Peter Mucha’s Rendering of Wayne Zachary’s Karate Club Example
Duke and UNC jointly hosted the 2012 Meeting of the Society for Political Methodology (“PolMeth”) this past weekend. I had the pleasure of attending, and it ranked highly among my limited conference experiences. Below I present the papers and posters that were interesting to me, in the order that I saw/heard them. A full program of the meeting can be found here.
First up was Scott de Marchi‘s piece on “Statistical Tests of Bargaining Models.” (Full disclosure: Scott and most of his coauthors are good friends of mine.) Unfortunately there’s no online version of the paper at the moment, but the gist of it is that calculating minimum integer weights (MIW) for the bargaining power of parties in coalition governments has been done poorly in the past. The paper uses a nice combination of computational, formal, and statistical methods to substantially improve on previous bargaining models.
Next I saw a presentation by Jake Bowers and Mark Fredrickson on their paper (with Costas Panagopoulos) entitled “Interference is Interesting: Statistical Inference for Interference in Social Net- work Experiments” (pdf). The novelty of this project–at least to me–was viewing a treatment as a vector. For example, given units of interest (a,b,c), the treatment vector (1,0,1) might have different effects on a than (1,1,0) due to network effects. In real-world terms, this could be a confounder for an information campaign when treated individuals tell their control group neighbors about what they heard, biasing the results.
The third paper presentation I attended was “An Alternative Solution to the Heckman Selection Problem: Selection Bias as Functional Form Misspecification” by Curtis Signorino and Brenton Kenkel.
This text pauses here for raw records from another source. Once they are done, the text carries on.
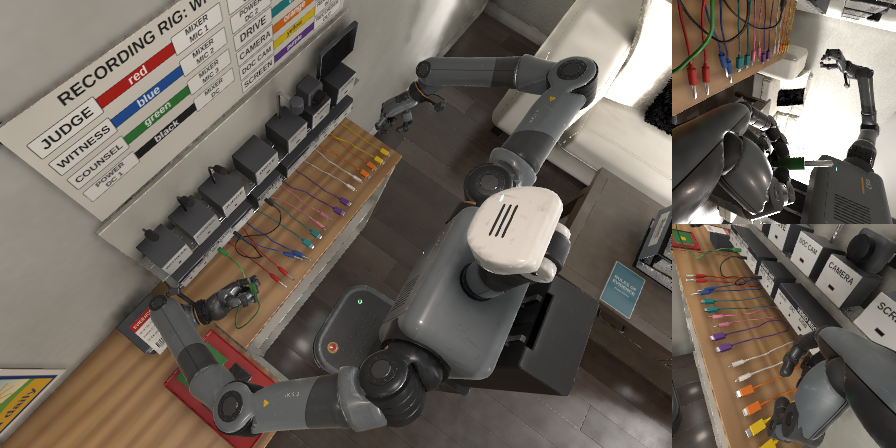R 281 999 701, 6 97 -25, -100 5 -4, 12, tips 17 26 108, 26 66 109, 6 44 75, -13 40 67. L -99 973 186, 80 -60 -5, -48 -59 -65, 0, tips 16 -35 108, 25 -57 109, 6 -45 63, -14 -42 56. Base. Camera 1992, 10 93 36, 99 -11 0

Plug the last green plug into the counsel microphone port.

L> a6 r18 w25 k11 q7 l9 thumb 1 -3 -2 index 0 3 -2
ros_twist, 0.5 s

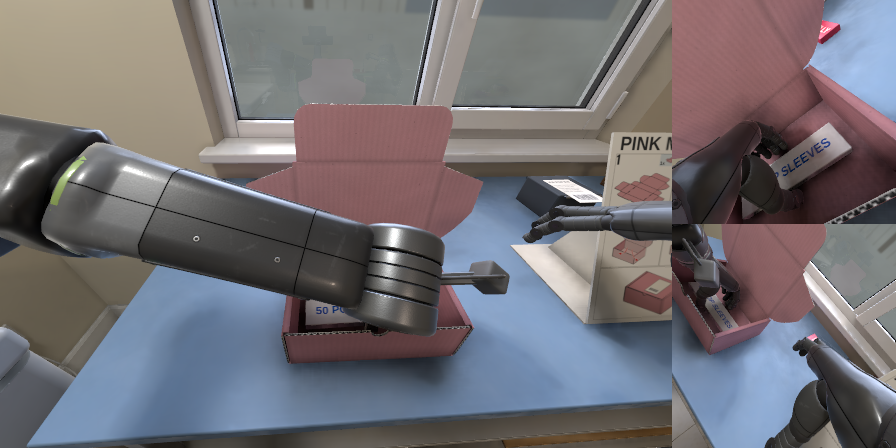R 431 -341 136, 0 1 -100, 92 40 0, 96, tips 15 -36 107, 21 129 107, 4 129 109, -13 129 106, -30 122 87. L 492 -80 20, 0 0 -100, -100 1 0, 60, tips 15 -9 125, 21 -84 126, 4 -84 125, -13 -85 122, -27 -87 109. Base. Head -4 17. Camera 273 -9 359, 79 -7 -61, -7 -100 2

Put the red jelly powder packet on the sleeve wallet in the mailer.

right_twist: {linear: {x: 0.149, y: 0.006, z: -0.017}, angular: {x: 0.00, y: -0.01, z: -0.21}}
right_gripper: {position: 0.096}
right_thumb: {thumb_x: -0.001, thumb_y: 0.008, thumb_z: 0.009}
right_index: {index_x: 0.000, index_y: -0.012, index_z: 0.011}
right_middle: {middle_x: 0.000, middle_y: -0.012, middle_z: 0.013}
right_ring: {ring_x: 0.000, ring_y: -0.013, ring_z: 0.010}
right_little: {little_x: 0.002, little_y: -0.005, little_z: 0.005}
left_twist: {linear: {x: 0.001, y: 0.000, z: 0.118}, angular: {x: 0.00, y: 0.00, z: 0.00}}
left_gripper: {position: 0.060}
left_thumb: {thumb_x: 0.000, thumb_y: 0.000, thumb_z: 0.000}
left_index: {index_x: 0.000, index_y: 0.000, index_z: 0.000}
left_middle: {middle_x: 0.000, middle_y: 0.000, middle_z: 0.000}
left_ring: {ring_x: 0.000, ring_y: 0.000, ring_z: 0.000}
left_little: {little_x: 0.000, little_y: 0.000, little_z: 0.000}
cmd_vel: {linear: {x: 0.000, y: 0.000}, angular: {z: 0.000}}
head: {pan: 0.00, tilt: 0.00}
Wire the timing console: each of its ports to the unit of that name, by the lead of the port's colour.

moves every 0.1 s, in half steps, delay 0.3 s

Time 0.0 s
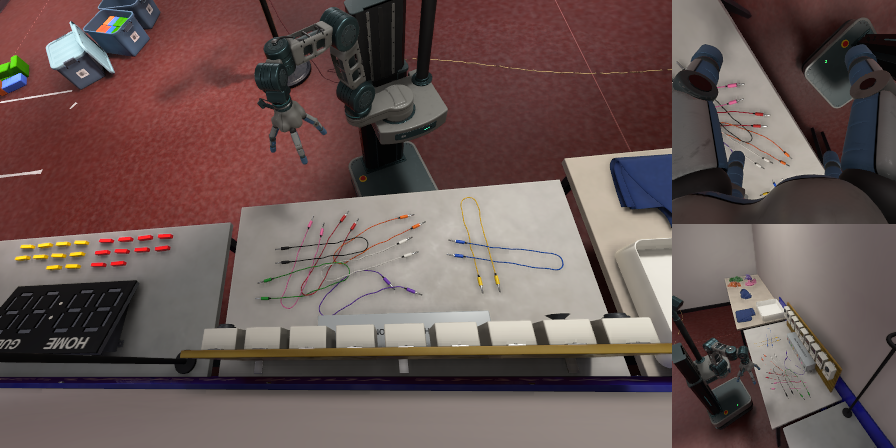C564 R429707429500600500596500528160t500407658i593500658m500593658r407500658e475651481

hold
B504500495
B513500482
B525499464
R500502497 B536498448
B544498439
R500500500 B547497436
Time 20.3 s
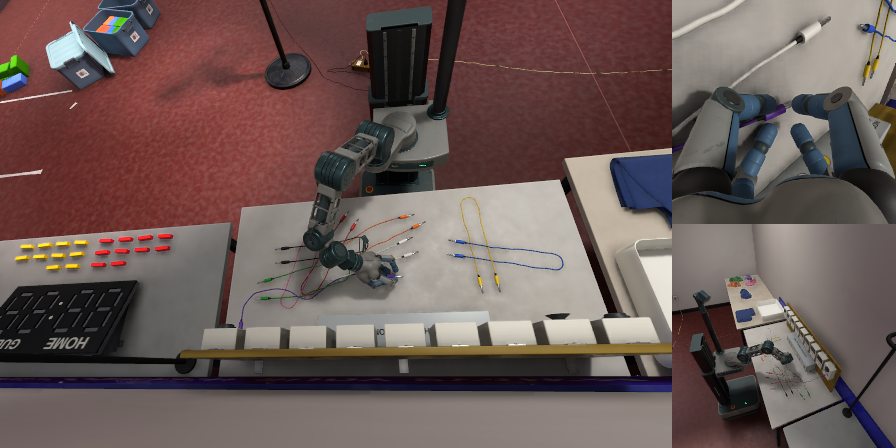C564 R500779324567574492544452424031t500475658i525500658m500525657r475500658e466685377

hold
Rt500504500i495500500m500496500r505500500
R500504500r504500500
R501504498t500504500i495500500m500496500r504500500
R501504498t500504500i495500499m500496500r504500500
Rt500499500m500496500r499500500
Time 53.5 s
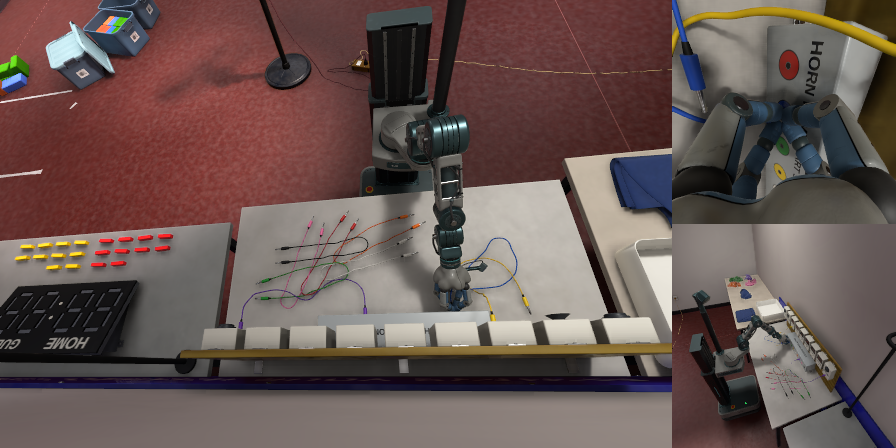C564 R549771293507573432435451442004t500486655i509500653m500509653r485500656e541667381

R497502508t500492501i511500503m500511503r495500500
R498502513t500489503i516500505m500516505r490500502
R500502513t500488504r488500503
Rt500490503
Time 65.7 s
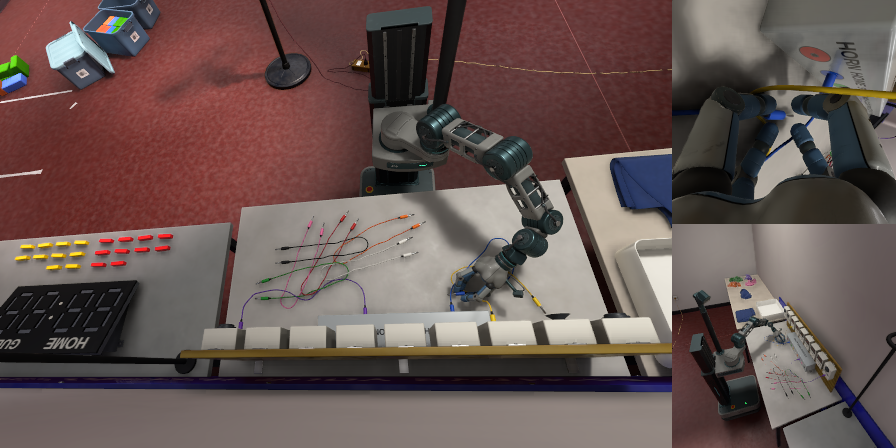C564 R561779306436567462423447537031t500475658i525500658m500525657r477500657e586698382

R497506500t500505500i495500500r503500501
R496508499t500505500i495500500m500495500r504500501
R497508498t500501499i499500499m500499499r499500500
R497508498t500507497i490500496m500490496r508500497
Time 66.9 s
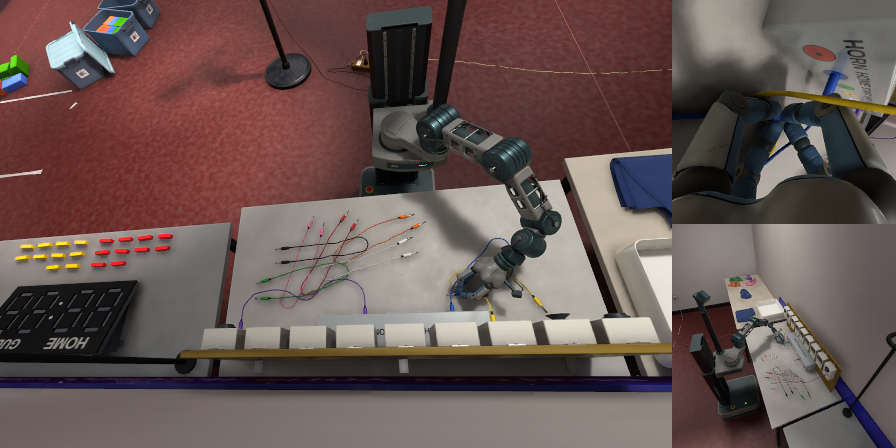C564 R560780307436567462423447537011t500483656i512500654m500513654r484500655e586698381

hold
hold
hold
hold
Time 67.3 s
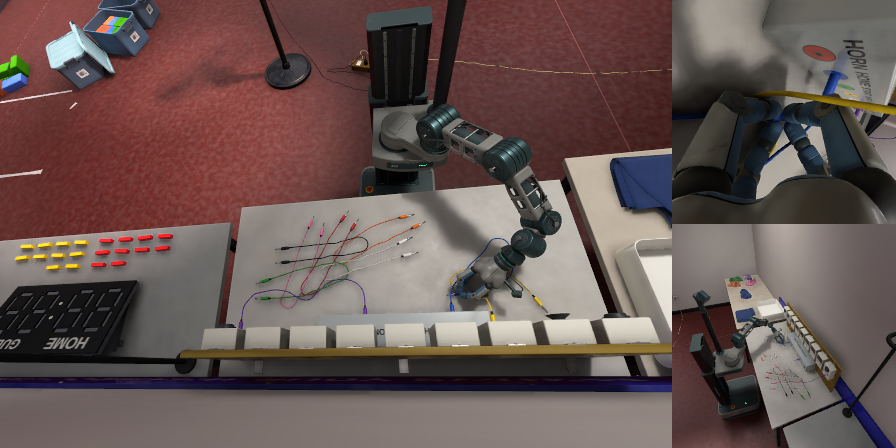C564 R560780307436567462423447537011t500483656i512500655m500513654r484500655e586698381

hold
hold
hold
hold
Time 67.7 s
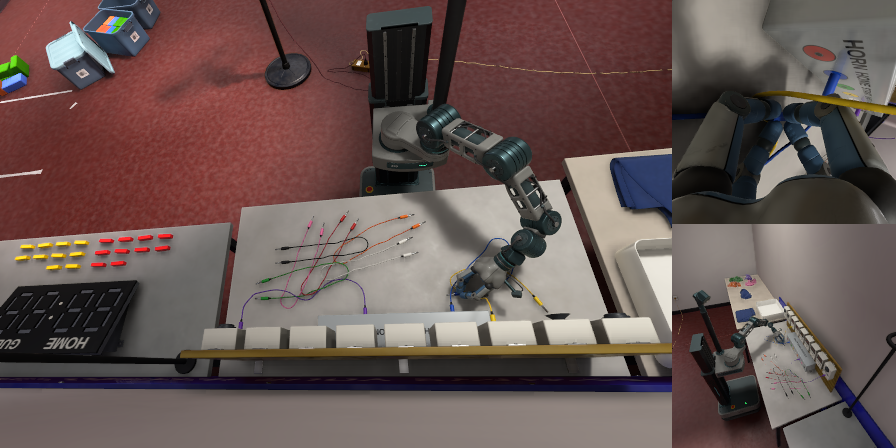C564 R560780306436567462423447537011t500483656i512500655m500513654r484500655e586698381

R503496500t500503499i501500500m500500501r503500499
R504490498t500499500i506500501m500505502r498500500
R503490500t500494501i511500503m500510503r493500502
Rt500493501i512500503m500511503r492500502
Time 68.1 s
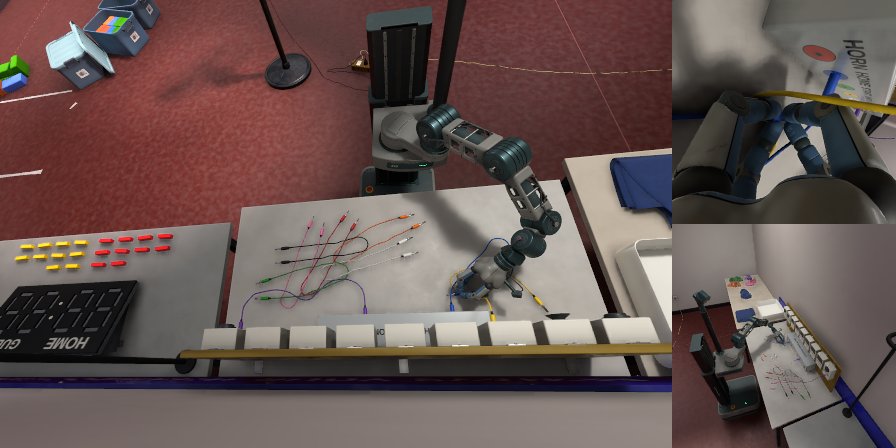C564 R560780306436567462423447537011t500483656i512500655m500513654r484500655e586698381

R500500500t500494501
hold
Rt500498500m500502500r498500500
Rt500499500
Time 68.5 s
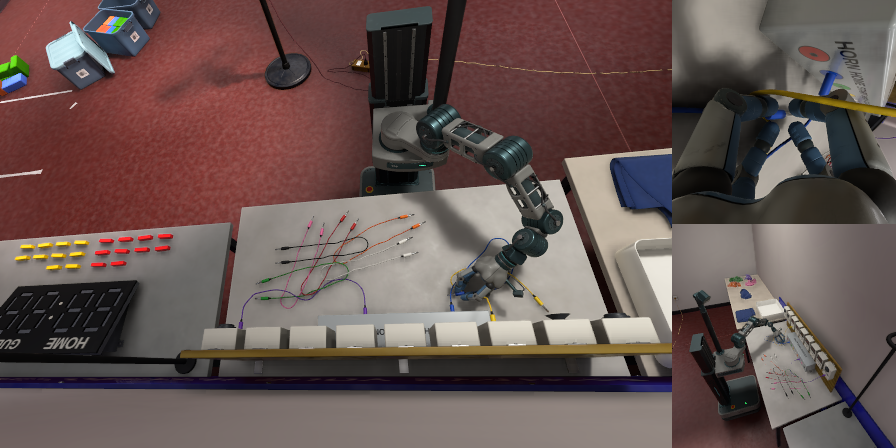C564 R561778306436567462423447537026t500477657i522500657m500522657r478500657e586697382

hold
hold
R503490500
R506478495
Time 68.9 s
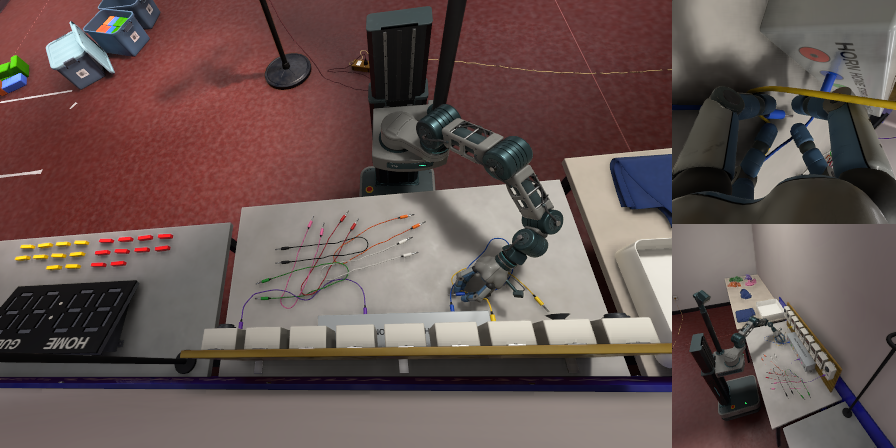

This paper presents a neat estimation strategy when only one stage of data has been/can be collected for a two-stage decision process. The downside is that estimating parameters for a k-order Taylor series expansion with n variables grows combinatorically, so a lot of observations are necessary.* Arthur Spirling, the discussant for this panel, was my favorite discussant of the day for his helpful critique of the framing of the paper.
Thursday’s plenary session was a talk by Peter Mucha of the UNC Math Department on “Community Detection in Multislice Networks.” This paper introduced me to the karate club example, the voter model, and some cool graphs (see above).
At the evening poster session, my favorite was Jeffrey Arnold‘s “Pricing the Costly Lottery: Financial Market Reactions to Battlefield Events in the American Civil War.” The project compares the price of gold in Confederate graybacks and Union greenbacks throughout the Civil War as they track battlefield events. As you can probably guess, the paper has come cool data. My other favorite was Scott Abramson‘s labor intensive maps for his project “Production, Predation and the European State 1152–1789.”
I’ll discuss the posters and papers from Friday in tomorrow’s post.
*Curtis Signorino sends along a response, which I have abridged slightly here:
Although the variables (and parameters) grow combinatorically, the method we use is actually designed for problems where you have more regressors/parameters than observations in the data. That’s obviously a non-starter with traditional regression techniques. The underlying variable selection techniques we use (adaptive lasso and SCAD) were first applied to things like trying to find which of thousands of genetic markers might be related to breast cancer. You might only have 300 or a 1000 women in the data, but 2000-3000 genetic markers (which serve as regressors). The technique can find the one or two genetic markers associated with cancer onset. We use it to pick out the polynomial terms that best approximate the unknown functional relationship. Now, it likely won’t work well with N=50 and thousands of polynomial terms. However, it tends to work just fine with the typical numbers of regressors in poli sci articles and as little as 500-1000 observations. The memory problem I mentioned during the discussion actually occurred when we were running it on an IR dataset with something like 400,000 observations. The expanded set of polynomials required a huge amount of memory. So, it was more a memory storage issue due to having too many observations. But that will become a non-issue as memory gets cheaper, which it always does.
This is a helpful correction, and perhaps I should have pointed out that there was a fairly thorough discussion of this point during the panel. IR datasets are indeed growing rapidly, and this method helps avoid an almost infinite iteration of “well, what about the previous stage…?” questions that reviewers could pose.